Book review

Sidebar to Review of Catherine Taylor’s “Beyond the Moon”

While I read Catherine Taylor’s debut novel “Beyond the Moon,” I remembered two other novels where main characters switch bodies and lives hundreds of years apart from each other. In Laurie Viera Rigler’s Confessions of a Jane Austen Addict,” Courtney Stone was drunk on Absolut, wearing her wedding dress, as she despaired of her broken engagement. She had an accident at home and woke up in the body of Jane Mansfield in Regency England. Rigler picked up the story in “Rude Awakenings of a Jane Austen Addict” from the point of view of Jane Mansfield (I think she fell from her horse) as she navigated life as Courtney Stone in 21st century Los Angeles. Rigler’s novels were enjoyable time-traveling romps. Very entertaining and comical. She answers the question: “What would it be like if I lived in Jane Austen’s time?” as well as “What if Jane Austen lived in 21st century Los Angeles?” (Things like on-demand access to running water, for example, might mean Jane would take several showers a day just because she can.)
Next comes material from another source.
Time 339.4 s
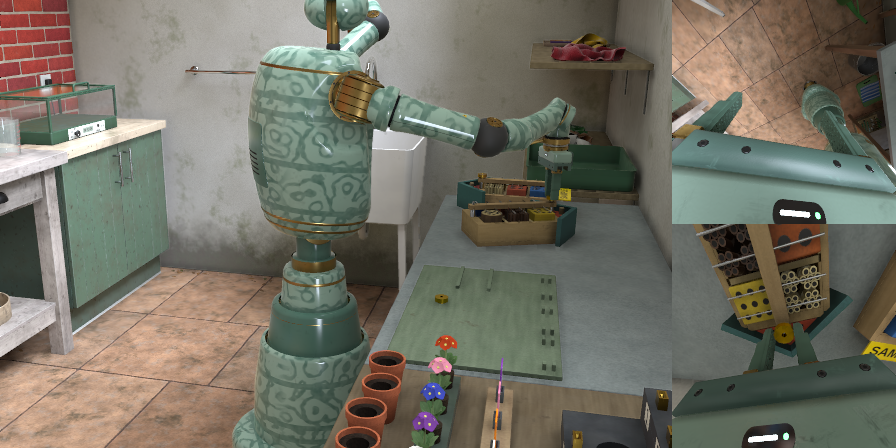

I was reminded also of my favorite time-travel movie, “Kate and Leopold” with Meg Ryan, Hugh Jackman, and Liev Schreiber. Leopold (Jackman) followed time-traveler Stewart (Schreiber) from 1876 to the 21st century. Leopold has to go back or Stewart won’t exist – well, at least in the director’s cut.   Spoiler alerts if you haven’t seen this movie: Toward the end, Kate (Ryan) sees herself in pictures from 1876 and asks how that’s possible. Stewart tells her, “Theoretically, if you go to the past in the future then your future lies in the past. This is a picture of you in the future – in the past.” (That’s confusing only if you let reason and logic try to drive, so let imagination take the wheel.) I thought Stewart’s explanation was true for the characters in “Beyond the Moon. And that’s all I’m going to say on that note to avoid spoiling your enjoyment.